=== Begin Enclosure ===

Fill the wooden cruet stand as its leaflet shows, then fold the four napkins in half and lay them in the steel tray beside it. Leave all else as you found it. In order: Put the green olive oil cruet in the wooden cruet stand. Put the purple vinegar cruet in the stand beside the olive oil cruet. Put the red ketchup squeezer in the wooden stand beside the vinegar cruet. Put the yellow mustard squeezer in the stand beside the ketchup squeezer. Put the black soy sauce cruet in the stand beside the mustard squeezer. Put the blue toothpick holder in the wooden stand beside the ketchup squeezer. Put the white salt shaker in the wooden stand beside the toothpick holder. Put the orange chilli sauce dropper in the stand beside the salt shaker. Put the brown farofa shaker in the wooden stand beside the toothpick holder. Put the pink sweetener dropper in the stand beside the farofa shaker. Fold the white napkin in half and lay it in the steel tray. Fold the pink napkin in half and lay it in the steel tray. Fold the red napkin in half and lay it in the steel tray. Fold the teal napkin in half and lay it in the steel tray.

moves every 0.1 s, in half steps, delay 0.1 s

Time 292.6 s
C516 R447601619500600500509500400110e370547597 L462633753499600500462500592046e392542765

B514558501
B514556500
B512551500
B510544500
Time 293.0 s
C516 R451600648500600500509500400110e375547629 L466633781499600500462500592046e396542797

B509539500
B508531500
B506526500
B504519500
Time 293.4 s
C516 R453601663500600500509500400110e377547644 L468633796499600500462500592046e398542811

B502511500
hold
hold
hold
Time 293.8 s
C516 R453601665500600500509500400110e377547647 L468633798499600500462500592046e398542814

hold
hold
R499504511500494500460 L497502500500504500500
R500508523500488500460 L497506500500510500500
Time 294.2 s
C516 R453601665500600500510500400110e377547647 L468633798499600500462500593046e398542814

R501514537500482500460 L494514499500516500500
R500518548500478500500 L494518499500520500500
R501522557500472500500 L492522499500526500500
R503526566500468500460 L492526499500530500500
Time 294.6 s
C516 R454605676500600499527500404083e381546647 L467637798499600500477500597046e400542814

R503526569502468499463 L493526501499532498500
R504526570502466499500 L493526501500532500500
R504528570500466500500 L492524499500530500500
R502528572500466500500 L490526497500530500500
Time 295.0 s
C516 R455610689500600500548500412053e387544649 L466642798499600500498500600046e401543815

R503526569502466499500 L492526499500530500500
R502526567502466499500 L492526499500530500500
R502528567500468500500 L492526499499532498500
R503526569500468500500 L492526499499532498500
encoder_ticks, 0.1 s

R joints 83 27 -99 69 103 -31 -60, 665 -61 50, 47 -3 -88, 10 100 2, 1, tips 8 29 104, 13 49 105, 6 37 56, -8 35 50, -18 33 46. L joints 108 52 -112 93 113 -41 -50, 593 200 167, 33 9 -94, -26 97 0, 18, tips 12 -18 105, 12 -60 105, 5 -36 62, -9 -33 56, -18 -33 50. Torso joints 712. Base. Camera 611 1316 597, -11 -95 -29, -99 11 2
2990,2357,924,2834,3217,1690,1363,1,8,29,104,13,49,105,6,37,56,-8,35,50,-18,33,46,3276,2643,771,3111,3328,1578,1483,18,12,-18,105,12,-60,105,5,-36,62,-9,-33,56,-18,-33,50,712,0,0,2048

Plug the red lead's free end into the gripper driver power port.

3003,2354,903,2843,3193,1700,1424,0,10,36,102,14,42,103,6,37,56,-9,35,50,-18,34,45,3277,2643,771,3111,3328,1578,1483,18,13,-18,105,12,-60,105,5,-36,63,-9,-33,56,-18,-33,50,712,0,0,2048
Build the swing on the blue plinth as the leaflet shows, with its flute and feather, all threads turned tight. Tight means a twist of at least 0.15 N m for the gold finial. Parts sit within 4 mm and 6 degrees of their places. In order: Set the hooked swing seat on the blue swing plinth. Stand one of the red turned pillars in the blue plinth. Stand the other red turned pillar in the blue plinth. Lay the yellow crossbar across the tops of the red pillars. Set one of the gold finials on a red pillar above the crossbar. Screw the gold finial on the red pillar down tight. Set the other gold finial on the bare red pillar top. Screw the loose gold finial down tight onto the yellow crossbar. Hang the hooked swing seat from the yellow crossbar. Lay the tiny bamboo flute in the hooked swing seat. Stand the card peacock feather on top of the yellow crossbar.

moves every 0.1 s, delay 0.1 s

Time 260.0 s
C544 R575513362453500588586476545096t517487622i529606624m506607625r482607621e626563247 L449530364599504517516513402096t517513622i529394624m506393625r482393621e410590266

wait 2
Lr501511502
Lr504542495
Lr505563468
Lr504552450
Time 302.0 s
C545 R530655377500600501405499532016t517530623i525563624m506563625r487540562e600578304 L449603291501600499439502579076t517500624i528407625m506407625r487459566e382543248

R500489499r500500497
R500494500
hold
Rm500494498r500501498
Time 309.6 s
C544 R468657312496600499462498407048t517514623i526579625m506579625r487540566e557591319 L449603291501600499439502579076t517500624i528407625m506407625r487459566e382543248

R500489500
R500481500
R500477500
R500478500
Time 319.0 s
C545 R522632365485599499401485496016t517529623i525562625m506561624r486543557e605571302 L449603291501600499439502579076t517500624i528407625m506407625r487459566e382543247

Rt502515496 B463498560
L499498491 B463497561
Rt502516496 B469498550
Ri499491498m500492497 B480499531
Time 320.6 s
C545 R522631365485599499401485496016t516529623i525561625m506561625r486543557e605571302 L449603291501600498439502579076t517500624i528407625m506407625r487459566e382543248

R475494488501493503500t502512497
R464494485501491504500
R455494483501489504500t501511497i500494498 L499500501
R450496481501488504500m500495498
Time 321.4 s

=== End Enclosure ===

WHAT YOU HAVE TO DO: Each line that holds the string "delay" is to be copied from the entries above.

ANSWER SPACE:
moves every 0.1 s, in half steps, delay 0.1 s
moves every 0.1 s, delay 0.1 s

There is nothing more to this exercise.